Let the candidate tell you what fulfils them in a role, be it a stimulating company culture, feeling valued by peers, or the opportunity to upskill. Plus, if they are discussing what types of duties they want to get stuck into, listen carefully to see if they are describing similar responsibilities to those included in the job description.
5) How would you react to ________?
Situational questions such as this one are a must for any interview. In fact, some of the most common interview questions are based on a candidate's ability to talk their way around hypothetical circumstances.
Whether you want to assess a candidate's ability to manage a heavy workload, deal with stress or conflicts in the workplace, or how they may go about achieving a career goal, you should be asking situational questions.
6) What kind of challenge are you looking for in your next role?
Candidates that possess a thirst for self-development will be a valuable asset to any business, so figuring out what kind of challenges they want to get their teeth stuck into is key to making the most of the telephone interview stage.
Whether they want to be intellectually challenged with new software systems or processes, or they want to take on more project leadership roles, you'll understand what they are looking for in a new job and whether this aligns with what you're able to offer them. It will also determine whether they will be a good fit in your workplace. A candidate who wishes to be able to take on more solo tasks may not go along with a very teamwork-based company culture.
7) What sort of working situation are you looking for?

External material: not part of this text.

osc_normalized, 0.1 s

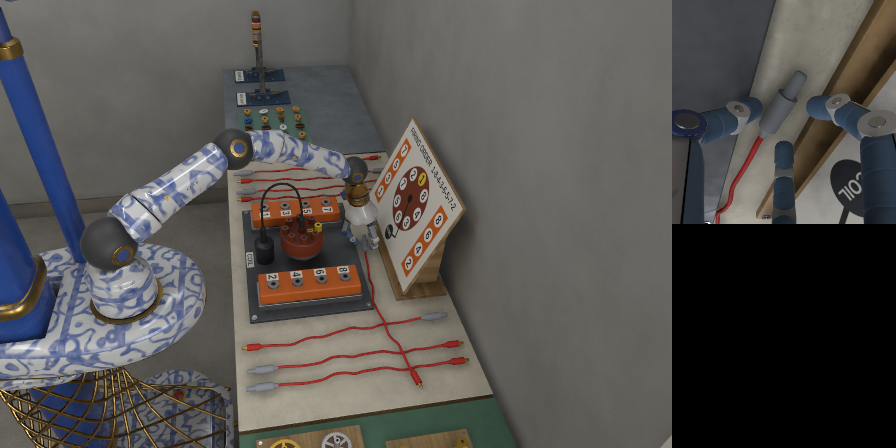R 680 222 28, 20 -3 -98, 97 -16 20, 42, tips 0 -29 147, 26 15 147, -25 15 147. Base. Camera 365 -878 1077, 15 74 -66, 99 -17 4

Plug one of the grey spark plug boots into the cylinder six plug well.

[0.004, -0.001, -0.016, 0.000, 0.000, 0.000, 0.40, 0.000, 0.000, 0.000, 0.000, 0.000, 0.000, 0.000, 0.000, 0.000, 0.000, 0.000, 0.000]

In today's post-pandemic climate, this question is a must. Some people are very specific about how they want to work from now on and it's crucial to be transparent about whether or not you offer flexi-working, remote working, or office working.
It may even be worth delving into why they prefer a certain working situation. If they prefer the self-autonomy that comes with remote working, you know that they are an independent and self-motivated employee. However, if they prefer being in an office, they may indicate that they thrive best when receiving regular feedback and positive affirmations around their work.

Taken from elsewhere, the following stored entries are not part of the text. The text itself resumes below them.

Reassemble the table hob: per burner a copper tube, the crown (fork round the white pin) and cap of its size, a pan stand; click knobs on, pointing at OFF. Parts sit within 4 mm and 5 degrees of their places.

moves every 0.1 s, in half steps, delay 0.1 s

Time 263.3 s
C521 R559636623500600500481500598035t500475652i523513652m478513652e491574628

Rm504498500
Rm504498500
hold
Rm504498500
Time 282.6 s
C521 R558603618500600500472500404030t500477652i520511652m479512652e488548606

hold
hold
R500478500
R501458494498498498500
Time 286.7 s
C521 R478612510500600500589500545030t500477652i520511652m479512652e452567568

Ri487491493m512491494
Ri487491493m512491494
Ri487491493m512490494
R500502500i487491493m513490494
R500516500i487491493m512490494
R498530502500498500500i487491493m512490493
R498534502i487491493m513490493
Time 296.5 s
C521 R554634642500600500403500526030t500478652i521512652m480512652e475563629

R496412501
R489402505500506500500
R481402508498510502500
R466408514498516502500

8) What are your salary expectations?
Asking the candidate what their salary expectations are as soon as you can will outline if you're both on the same page and whether or not this role will work for them. So, if you can get this out the way early on, you can avoid a lot of wasted time, effort, and hopeful expectations.
Plus, by finding out what a candidate expects financially shows in terms of their salary range will show how much value the candidate puts on their own skills and experiences.

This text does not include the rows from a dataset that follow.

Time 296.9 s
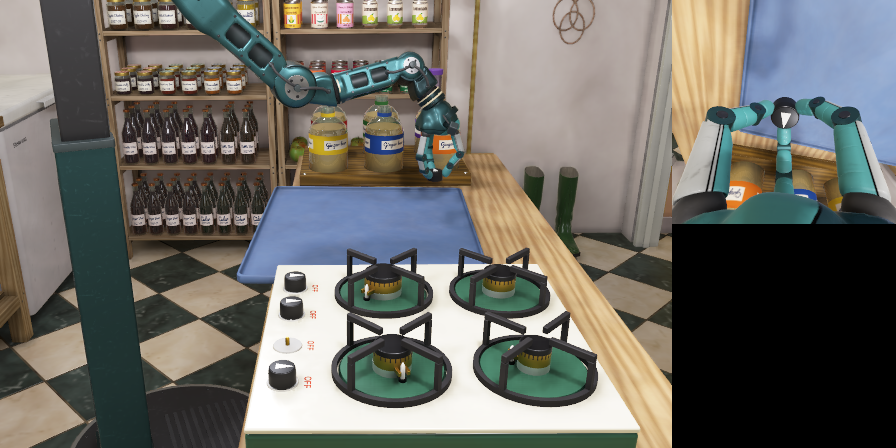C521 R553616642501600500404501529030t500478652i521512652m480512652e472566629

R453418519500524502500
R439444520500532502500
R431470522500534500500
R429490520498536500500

9) What is your notice period?
The question can also act as a screening step for many candidates. If you are looking to fill your open vacancy pretty sharpish, it's worth knowing who is available sooner and who may not be able to start for another month or so.
Of course, if you find the ideal candidate, don't let that dissuade you from bringing them in for another interview. They might be worth the wait, or they may be willing to leave their current role quicker for the right role.
10) Do you have any questions?
An enthusiastic and interested candidate will always have a few questions jotted down for the end of the interview. If they don't, this could be a bit of a red flag that they either didn't prepare beforehand or they are just not that interested in the role.
Plus, this is a really important step in the interviewing process for the candidates. This question gives them the chance to figure out whether or not this role is for them. It may be that your role is not what they are looking for.
Interviewing can be a time-consuming and demanding task, so any method which makes your hiring process easier and quicker is one worth considering. A successful telephone interview takes less than 15 minutes and should give you a clear first impression of which prospective candidates are strongest for the role and should therefore be invited in for an in-person interview.